Enough comedians have been in and out of the Priory over the years to suggest that they have their fair share of emotional issues. I guess part of the problem is the contrast between the acclaim onstage for about an hour a night and the loneliness of life on the road. Wasn't it that great stand-up comedian Janis Joplin who said something like "I've just made love to a thousand people but I'm going home alone."

There must be some truth to the myth of the miserable jester. We are fascinated by the whole idea of tears behind the laughter. Maybe there is a connection between wanting to make people laugh to fill a void in your soul. There's the famous story about a man going to see a psychiatrist because he was depressed. The psychiatrist advised him to go and see "the great clown Grock", who was currently performing in the city. Grock would cheer him up. The depressed man replied: "That's the trouble. I'm am Grock."

Then again, maybe it's just the nature of human beings to be dysfunctional. I've also met a few moody plumbers in my time and the man in the my local stationery shop is not a bundle of laughs. And I suppose if I moved in dentistry circles I'd have met a few unstable dentists. It's just you don't get the BBC making dramas out of depressed dentists.

06/03/2008

Two's Company

Depending on what newspaper you read Dawn French and Jennifer Saunders' current tour is either their last ever live tour, the last time they will perform together or possibly even the last time Dawn French will get up onstage before she retires to a quiet life eating Chocolate Oranges in the West Country.

The Evening Standard will be reviewing the show when it reaches the south of England later this month, but early reports from the northern leg of their first outing in seven years suggests that it is pretty good. At their advanced age they may not be winning over any new fans but they are certainly satisfying the ones they have with a mix of Madonna spoofs, Catherine Zeta-Jones send-ups and Abba songs.

I'm not even going to enter into a debate about whether women can be funny at this juncture (answer: yes, even though at a recent talent competition I was judging, when the second woman came onstage halfway through the show a man behind me said "Oh no, not another bloody woman"). What I'm interested in is the nature of double acts.

I guess the obvious comparison is with marriages. Some last longer than others and there are inevitably arguments. Sometimes the spark just goes. One performer I interviewed described a double act as "like a marriage but with less sex."

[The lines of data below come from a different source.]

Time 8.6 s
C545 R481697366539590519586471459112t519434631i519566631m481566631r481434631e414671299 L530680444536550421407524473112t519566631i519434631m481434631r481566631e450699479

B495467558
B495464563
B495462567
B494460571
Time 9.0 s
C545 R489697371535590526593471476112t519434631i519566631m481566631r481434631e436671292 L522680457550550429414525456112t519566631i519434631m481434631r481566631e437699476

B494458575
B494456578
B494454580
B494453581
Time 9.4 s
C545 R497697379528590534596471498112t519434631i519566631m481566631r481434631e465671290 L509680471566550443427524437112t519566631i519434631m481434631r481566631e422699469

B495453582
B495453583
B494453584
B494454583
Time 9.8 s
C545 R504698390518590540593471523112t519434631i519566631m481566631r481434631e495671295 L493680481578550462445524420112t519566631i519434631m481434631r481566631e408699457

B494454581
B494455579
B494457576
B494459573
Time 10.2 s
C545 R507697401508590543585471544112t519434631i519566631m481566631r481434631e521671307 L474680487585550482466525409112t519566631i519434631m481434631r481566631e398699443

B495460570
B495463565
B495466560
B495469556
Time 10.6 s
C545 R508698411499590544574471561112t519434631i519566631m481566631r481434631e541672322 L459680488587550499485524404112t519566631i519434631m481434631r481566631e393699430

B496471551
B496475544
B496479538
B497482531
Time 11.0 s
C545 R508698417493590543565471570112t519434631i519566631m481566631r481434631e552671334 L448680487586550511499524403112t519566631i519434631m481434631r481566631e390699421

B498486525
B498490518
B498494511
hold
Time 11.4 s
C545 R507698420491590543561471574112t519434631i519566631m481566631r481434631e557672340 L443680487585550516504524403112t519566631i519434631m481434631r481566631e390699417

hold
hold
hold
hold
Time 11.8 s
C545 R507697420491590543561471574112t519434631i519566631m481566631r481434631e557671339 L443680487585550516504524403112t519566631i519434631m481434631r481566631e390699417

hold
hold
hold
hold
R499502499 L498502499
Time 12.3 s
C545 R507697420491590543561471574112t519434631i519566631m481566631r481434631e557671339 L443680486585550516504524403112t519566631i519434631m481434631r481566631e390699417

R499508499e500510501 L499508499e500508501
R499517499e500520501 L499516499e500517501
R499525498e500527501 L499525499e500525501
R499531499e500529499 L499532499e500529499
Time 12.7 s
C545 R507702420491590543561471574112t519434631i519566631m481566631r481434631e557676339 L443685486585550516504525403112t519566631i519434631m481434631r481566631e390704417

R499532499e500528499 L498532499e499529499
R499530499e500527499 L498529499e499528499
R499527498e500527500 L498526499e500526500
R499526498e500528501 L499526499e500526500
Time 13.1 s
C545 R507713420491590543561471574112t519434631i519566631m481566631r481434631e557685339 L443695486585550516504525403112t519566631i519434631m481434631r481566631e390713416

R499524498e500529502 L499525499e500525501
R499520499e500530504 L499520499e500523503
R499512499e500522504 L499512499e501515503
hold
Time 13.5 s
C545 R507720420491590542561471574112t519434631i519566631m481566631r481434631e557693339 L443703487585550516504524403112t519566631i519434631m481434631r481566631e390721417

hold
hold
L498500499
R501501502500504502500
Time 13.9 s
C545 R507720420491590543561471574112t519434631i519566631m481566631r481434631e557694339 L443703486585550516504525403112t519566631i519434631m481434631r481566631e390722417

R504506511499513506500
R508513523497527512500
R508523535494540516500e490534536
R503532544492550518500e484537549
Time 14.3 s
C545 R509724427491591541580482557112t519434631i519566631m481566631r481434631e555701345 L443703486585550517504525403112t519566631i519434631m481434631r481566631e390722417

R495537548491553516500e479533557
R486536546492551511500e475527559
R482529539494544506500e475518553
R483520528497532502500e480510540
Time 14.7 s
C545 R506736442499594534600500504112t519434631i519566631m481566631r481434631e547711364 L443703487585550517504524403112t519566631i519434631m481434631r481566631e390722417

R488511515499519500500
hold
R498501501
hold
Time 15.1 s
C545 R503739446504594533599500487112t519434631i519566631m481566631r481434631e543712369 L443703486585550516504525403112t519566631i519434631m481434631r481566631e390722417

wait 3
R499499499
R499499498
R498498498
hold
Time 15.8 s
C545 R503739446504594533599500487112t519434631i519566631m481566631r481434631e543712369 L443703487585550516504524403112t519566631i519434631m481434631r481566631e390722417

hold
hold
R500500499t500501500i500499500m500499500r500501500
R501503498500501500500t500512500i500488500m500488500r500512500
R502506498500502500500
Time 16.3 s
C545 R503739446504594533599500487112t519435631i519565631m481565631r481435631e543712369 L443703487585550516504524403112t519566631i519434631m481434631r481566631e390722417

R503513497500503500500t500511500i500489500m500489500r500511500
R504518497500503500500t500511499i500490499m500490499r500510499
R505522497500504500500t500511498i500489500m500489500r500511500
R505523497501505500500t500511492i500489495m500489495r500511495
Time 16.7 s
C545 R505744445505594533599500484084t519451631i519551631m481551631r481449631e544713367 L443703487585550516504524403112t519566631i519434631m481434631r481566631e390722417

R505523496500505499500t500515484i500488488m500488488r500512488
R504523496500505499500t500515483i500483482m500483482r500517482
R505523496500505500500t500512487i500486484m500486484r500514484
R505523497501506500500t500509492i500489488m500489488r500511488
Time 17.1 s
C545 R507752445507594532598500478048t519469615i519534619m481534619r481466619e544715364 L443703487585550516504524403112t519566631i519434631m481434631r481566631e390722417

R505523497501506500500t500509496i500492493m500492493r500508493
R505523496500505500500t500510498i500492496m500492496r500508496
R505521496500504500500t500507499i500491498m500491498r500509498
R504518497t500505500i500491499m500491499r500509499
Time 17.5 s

French and Saunders seem like a couple who have never had a cross word, yet even they have decided to, as it were, "see other people", ie pursue other projects. Maybe it runs in the family. A couple of years ago Ade Edmondson, aka Mr Saunders, decided to knock his slapstick double act with Rik Mayall on the head. Which was apt, because they'd been knocking each other on the head for years. They are still mates and may well still work together again, but don't hold your breath waiting for another series of Bottom.

Another intriguing case study is Vic and Bob. While they haven't actually split and last year did an enjoyably daft Radio 2 series together, Vic Reeves has frequently been working solo in recent years. But even as his most ardent fan I'd be hard-pushed to say that anything he has done without Bob Mortimer has come close to the giddy heights of their toweringly silly Big Night Out.

Of course, double acts will invariably want to try different things and you only live once, so who can blame them for branching out? It has happened with Peter Cook and Dudley Moore, Baddiel and Newman and pretty much any double act you can think of. In fact Morecambe and Wise might be the only high profile duo whose career together ended due to death.